Когда воздух стал чуть гуще и запахи усилились, а в
бутылке воды осталось на два глотка, Гоша посмотрел на небо. Словно капризная женщина, оно из ослепительно-голубого перекрасилось в мягко-голубой. Еще час – и оно помутнеет. Вечер еще не был заметен, но явно предполагался.
– Сколько времени мы уже в дороге?
Это был последний привал. Гоша понимал, что ни у него, ни тем более у доктора нет сил продолжать этот поход. Отсутствует главное – информация о конечной точке поисков. Быть может, они прошли бы еще пятьдесят километров, быть может, еще пятьдесят они проползли бы, но для этого нужно было точно знать, что впереди их ждет вода, пища и безопасное место для сна.
Донован сделал попытку подняться, но не смог и виновато посмотрел на своего спутника.
– Девять часов, если верить моим часам.
– Вы верите?
– Простите? – переспросил Гоша, сбитый с мысли, которую так и не успел поймать.
– Вы верите в бога?
– В святого духа, отца, сына и царствие небесное? – уточнил Гоша. – Вы знаете, временами. Иногда мне кажется, что это они помогают мне проживать жизнь ненужную и бестолковую, а временами я бываю уверен, что их нет.

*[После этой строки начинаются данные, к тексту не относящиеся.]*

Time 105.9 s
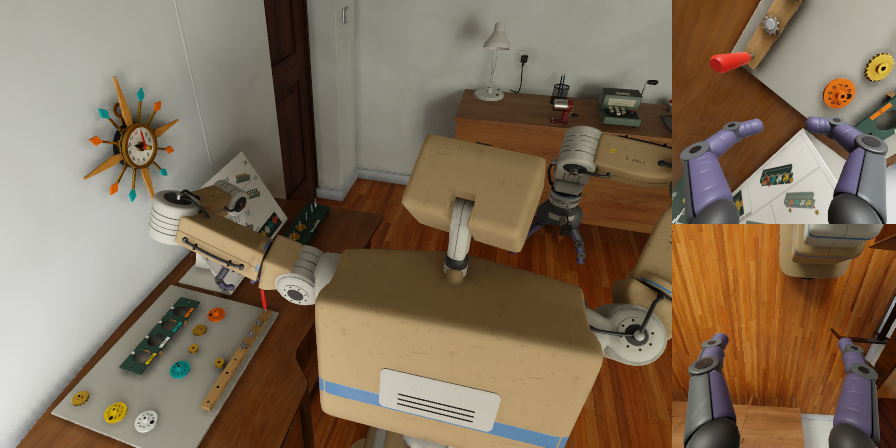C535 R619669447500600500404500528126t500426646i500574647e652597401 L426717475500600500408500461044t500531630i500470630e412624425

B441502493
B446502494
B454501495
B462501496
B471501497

Трудно верить, когда ожидания не вознаграждаются, а еще труднее убеждать себя в том, что это промысел божий.
– Я говорил Макарову, но сейчас… Сейчас я думаю, что можно сказать и вам. Две мысли не дают мне покоя.
– Буду рад, если вы поделитесь ими, тем более что нам все равно нужно отдохнуть.
Скрутив пробку, Гоша сделал один глоток и передал бутылку с последним доктору. Тот степенно, как и следовало ожидать от джентльмена, выпил. А потом бросил звенящую пустотой бутылку в траву. И снял очки, чтобы протереть их от пота. Донован так сильно потел, что даже его пронзительные глаза, казалось, источали росинки влаги. От этого очки становились мокрыми изнутри и утрачивали свою функцию.
– Вы заказывали что-нибудь в каюту вечером перед тем утром, когда представители компании «Реалити» любезно предложили нам прокатиться на остров и полюбоваться его красотами?
– Да, – Гоша устало рассмеялся, – в тот вечер я почувствовал себя дома, в Москве…
Донован непонимающе поправил очки.
– Часов в одиннадцать вечера я попросил официанта, несшего по коридору мимо меня поднос с чашкой кофе, принести мне стакан апельсинового сока.
– И что было потом?
– Ничего не было. Мне не принесли сок.
Донован потрогал мочку своего левого уха.
– Так, все правильно…
– Что правильно?
– А я попросил принести мне, – словно не замечая вопроса, задумчиво сказал доктор, – стакан свекольного сока.
– Свекольного?…
– Совершенно верно. В смеси с морковным. Я, знае-те, беспокоюсь за свой желудок… Так вот, мне тоже ничего не принесли. А Макаров просил чай. И ему его не принесли. Но зато принесли кофе Адриано.
– И что с того? Коллега, мы оба ученые люди. Попытайтесь сосредоточить меня на логике.
Донован, как бы признавая свою ошибку, понимающе моргнул.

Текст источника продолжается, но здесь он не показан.